GIN index creation extremely slow ?

From
Stefan Kaltenbrunner
Date:
on IRC somebody mentioned that it took >34h to greate a GIN index (on a
tsvector) on a ~3 Million column table (wikipedia dump) with a
reasonable speced box (AMD 3400+).
After getting hold of a dump of said table (around 4,1GB in size) I
managed to get the following timings:

test=# CREATE INDEX idxFTI_idx ON wikipedia USING gist(vector);
CREATE INDEX
Time: 416122.896 ms

so about 7 minutes - sounds very reasonable

test=# CREATE INDEX idxFTI2_idx ON wikipedia USING gin(vector);
CREATE INDEX
Time: 52681605.101 ms

ouch - that makes for a whoppy 14,6hours(!). During that time the box is
completely CPU bottlenecked and during virtually no IO at all - (varing
maintainance_work_mem does not seem to make any noticable difference).
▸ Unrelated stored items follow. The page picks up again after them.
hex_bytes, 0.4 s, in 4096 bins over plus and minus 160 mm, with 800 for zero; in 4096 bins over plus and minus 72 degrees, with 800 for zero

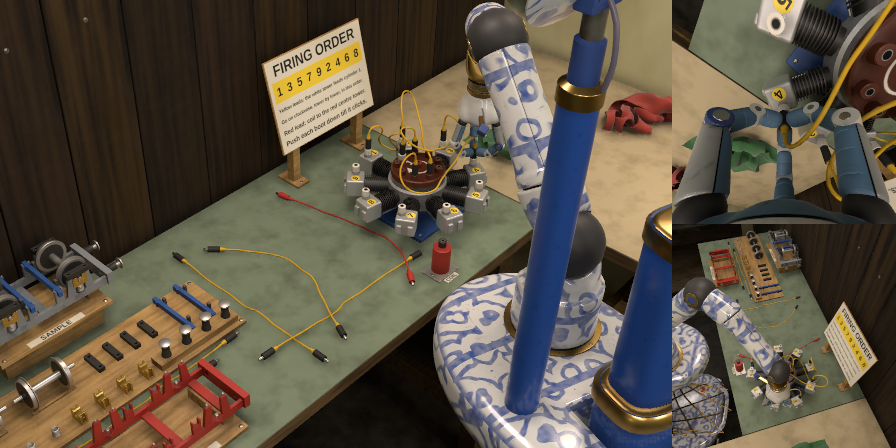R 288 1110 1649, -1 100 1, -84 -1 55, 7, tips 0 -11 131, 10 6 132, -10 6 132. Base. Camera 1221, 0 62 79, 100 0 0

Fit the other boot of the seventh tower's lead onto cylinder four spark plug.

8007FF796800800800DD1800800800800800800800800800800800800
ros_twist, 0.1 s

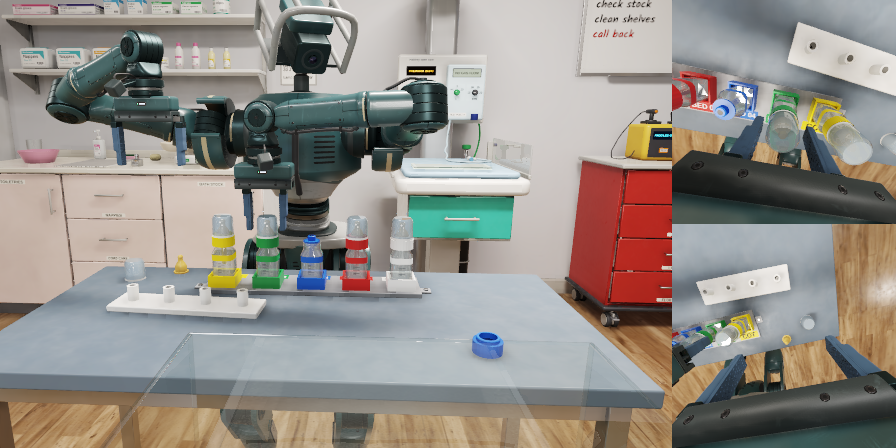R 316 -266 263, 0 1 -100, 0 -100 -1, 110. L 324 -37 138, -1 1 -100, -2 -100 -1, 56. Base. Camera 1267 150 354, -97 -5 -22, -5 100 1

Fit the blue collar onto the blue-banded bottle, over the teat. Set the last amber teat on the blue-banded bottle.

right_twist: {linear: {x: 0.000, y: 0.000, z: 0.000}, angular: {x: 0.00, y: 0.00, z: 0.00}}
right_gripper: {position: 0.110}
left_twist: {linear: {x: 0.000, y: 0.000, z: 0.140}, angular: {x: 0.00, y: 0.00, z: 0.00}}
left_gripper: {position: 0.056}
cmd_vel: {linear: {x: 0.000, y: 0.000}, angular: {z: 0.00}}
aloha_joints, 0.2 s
That box is a fast Dual Opteron 2.6Ghz with 8GB RAM and a 4 disk RAID10
for the WAL and 12 disks for the data running a very recent -HEAD
checkout ...

It looks like we still don't have any docs for GIN in the tree so I
don't know if those timings are expected or not ...


Stefan


Re: GIN index creation extremely slow ?

From
Oleg Bartunov
Date:
gin uses maintenance_work_mem,so try to increase it and see dramatic
improvements

Oleg
On Mon, 26 Jun 2006, Stefan Kaltenbrunner wrote:

> on IRC somebody mentioned that it took >34h to greate a GIN index (on a
> tsvector) on a ~3 Million column table (wikipedia dump) with a
> reasonable speced box (AMD 3400+).
> After getting hold of a dump of said table (around 4,1GB in size) I
> managed to get the following timings:
>
> test=# CREATE INDEX idxFTI_idx ON wikipedia USING gist(vector);
> CREATE INDEX
> Time: 416122.896 ms
>
> so about 7 minutes - sounds very reasonable
>
> test=# CREATE INDEX idxFTI2_idx ON wikipedia USING gin(vector);
> CREATE INDEX
> Time: 52681605.101 ms
>
> ouch - that makes for a whoppy 14,6hours(!). During that time the box is
> completely CPU bottlenecked and during virtually no IO at all - (varing
> maintainance_work_mem does not seem to make any noticable difference).
>
> That box is a fast Dual Opteron 2.6Ghz with 8GB RAM and a 4 disk RAID10
> for the WAL and 12 disks for the data running a very recent -HEAD
> checkout ...
>
> It looks like we still don't have any docs for GIN in the tree so I
> don't know if those timings are expected or not ...
>
>
> Stefan
>
> ---------------------------(end of broadcast)---------------------------
> TIP 2: Don't 'kill -9' the postmaster
>
    Regards,        Oleg
_____________________________________________________________
Oleg Bartunov, Research Scientist, Head of AstroNet (www.astronet.ru),
Sternberg Astronomical Institute, Moscow University, Russia
Internet: oleg@sai.msu.su, http://www.sai.msu.su/~megera/
phone: +007(495)939-16-83, +007(495)939-23-83


Re: GIN index creation extremely slow ?

From
Christopher Kings-Lynne
Date:
> It looks like we still don't have any docs for GIN in the tree so I
> don't know if those timings are expected or not ...

Ummm my bad.  Sorry...



Re: GIN index creation extremely slow ?

From
Teodor Sigaev
Date:
> test=# CREATE INDEX idxFTI_idx ON wikipedia USING gist(vector);
> CREATE INDEX
> Time: 416122.896 ms
> 
> so about 7 minutes - sounds very reasonable
> 
> test=# CREATE INDEX idxFTI2_idx ON wikipedia USING gin(vector);
> CREATE INDEX
> Time: 52681605.101 ms

I'll look at this,  but GiST time creation is suspiciously small.
Can you test on smaller table, for example with 100000 records and if results 
are repeat, pls, send to me test suite...

-- 
Teodor Sigaev                                   E-mail: teodor@sigaev.ru
  WWW: http://www.sigaev.ru/
 


Re: GIN index creation extremely slow ?

From
Stefan Kaltenbrunner
Date:
Teodor Sigaev wrote:
>> test=# CREATE INDEX idxFTI_idx ON wikipedia USING gist(vector);
>> CREATE INDEX
>> Time: 416122.896 ms
>>
>> so about 7 minutes - sounds very reasonable
>>
>> test=# CREATE INDEX idxFTI2_idx ON wikipedia USING gin(vector);
>> CREATE INDEX
>> Time: 52681605.101 ms
> 
> I'll look at this,  but GiST time creation is suspiciously small.
> Can you test on smaller table, for example with 100000 records and if
> results are repeat, pls, send to me test suite...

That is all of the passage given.